MoCo-AIS: a Contrastive Learning Framework for Vessel Trajectory Similarity Computation

Trajectory representation learning for similarity search of AIS data

MoCo-AIS is a contrastive learning framework designed to produce discriminative, embedding-based representations of vessel trajectories for large-scale similarity search. The framework integrates domain-specific trajectory augmentations, dual-stream encoders, and momentum contrastive learning to capture both geometric and semantic structure in AIS data.

Folder Structure

moco-ais/
│
├── model/                    # Encoder, projection head, and model components
│   ├── encoder.py
│   └── moco.py
│
├── utils/                    # Shared utility functions (I/O, spatial tools, logging)
│   ├── utils.py
│   └── tool_funcs.py
│
├── base/                     # Baseline functionalities, including t2vec and trajcl
│   ├── trajcl.py
│   ├── trajcl_utils.py
│   ├── config_trajcl.py
│   ├── t2vec.py
│   ├── t2vec_loss.py
│   └── similarity_metrics.py # functions for distance-based methods: Hausdorff and DTW
│
├── img/                      # Figures for README or paper
├── grid/                     # H3/Grid tokenizer, spatial indexing utilities for baseline TrajCL
│
├── preprocessing.ipynb       # Raw AIS → cleaned trajectories preprocessing
├── preprocessing2.ipynb      # Additional preprocessing utilities / region-specific operations
│
├── config.py                 # Global configuration and hyperparameter definitions
├── data_loader.py            # Dataset loading, padding mask, batching logic
├── train.py                  # Main MoCo-AIS training script
├── test_.py                  # Test script for embeddings and distance matrices
│
├── evaluate.py               # Retrieval evaluation: Recall@K, ranking, metrics
├── compute_hit_rate.py       # Compute hit rate for top-K retrieval experiments
│
├── compute_dist_mat.py       # Precompute embedding distance matrices with DTW and Hausdorff
├── t2vec_pipeline.ipynb      # Baseline models (t2vec) for comparison
├── trajcl_pipeline.py        # Baseline models (trajcl) for comparison
│
├── visualize_embeddings.py   # 2D UMAP/TSNE embedding visualization
├── visualize_loss.py         # Train-validation loss visualization
│
├── requirements.txt          # Required package installations
├── README.md                 # Project documentation
└── .gitignore

Data Availability

Since AIS data used in our experiments involves restricted or proprietary vessel information, we are unable to release the original datasets. To support reproducibility, we provide a publicly available alternative dataset sourced from the U.S. Marine Cadastre AIS archive, preprocessed into a compact SQLite format (download link). This public dataset can be downloaded from the link below and directly used with the notebook preprocessing3.ipynb to reproduce our preprocessing and trajectory generation pipeline.

Running Experiments

Environmental Setup

MoCo-AIS requires Python 3.9–3.12.

python -m venv mocoais_env
source mocoais_env/bin/activate   # on Linux/Mac
mocoais_env\Scripts\activate      # on Windows

pip install --upgrade pip
pip install -r requirements.txt

Data Preprocessing

With the Marine Cadastre data in AISdb sqlite format, first run preprocessing3.ipynb to produce paired .lat and .lon training, validation and test data.

MoCo-AIS

Config File

Once the .lat and .lon files are prepared, edit config.py to make sure the data path are correctly referred, also define the directories for saving embedding distance matrices and model checkpoints :

data="<YOUR DATA DIRECTORY>"
savedir="<DISTANCE MATRIX DIRECTORY>"
checkpoint="<MODEL CHECKPOINT DIRECTORY>"
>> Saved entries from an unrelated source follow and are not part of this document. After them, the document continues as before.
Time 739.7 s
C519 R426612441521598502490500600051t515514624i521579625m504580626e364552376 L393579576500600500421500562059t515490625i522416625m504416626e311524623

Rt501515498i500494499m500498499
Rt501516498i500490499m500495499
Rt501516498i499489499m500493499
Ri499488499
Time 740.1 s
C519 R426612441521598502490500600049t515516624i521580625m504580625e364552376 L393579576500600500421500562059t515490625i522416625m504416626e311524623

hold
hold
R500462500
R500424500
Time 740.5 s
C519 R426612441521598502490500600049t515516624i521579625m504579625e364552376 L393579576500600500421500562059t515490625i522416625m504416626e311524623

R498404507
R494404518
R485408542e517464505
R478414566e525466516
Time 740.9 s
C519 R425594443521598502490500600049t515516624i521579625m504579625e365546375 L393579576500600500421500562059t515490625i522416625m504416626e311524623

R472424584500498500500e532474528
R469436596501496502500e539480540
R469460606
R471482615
To select the encoder plugins for MoCo-AIS, modify:

encoder_type="transformer" # transformer, gru, lstm, tcn

Other hyperparameters are also customizable in the config file.

Train and Test

For model training, run:

python train.py

During the training process, losses and time usage for each epoch will be recorded. You might log this information to a file for future reference and analysis.
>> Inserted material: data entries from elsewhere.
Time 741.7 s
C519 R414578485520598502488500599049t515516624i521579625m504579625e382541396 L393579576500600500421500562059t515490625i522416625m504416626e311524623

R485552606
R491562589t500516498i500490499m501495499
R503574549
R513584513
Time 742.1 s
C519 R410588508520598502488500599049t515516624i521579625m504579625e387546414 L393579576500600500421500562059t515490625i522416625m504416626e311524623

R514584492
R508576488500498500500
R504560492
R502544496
Upon completion, the best model is saved. Run the test script to output the testing loss and infer embeddings to generate the trajectory distance matrix:

python test_.py

Performance Evaluation

Evaluations can only be done after the trajectory distance matrix is available. The Mean Rank of similarity retrievals can be produced by running:

python evaluate.py

The hitting rate evaluation requires both trajectory distance matrix and a distance matrix computed from the distance-based metrics. Specify which distance-based metric to be compared with in config.py and then run:

python compute_hit_rate.py

Results

Mean rank and rank percentage retrieval performance with MoCo-AIS and distance-based metrics:

Metric	MoCo-AIS encoders				Distance metrics
	Transformer	GRU	LSTM	TCN	Hausdorff	DTW
Mean Rank	3.041	9.414	2.110	6.502	1.293	1.019
Rank Percentage (%)	0.052	0.161	0.036	0.111	0.110	0.087
Time	secs.				hrs.
	1.73	11.03	10.65	1.81	0.3183	5.650

Distance-based Metrics

To compute distance-based metrics, define the metric name in compute_dist_mat.py and then:

python compute_dist_mat.py

Learning Baselines

Two baseline pipeline notebooks: t2vec_pipeline.ipynb and trajcl_pipeline.ipynb are provided in the main directory. After adjusting the data paths as needed, run each notebook to generate trajectory embeddings and their corresponding similarity matrices.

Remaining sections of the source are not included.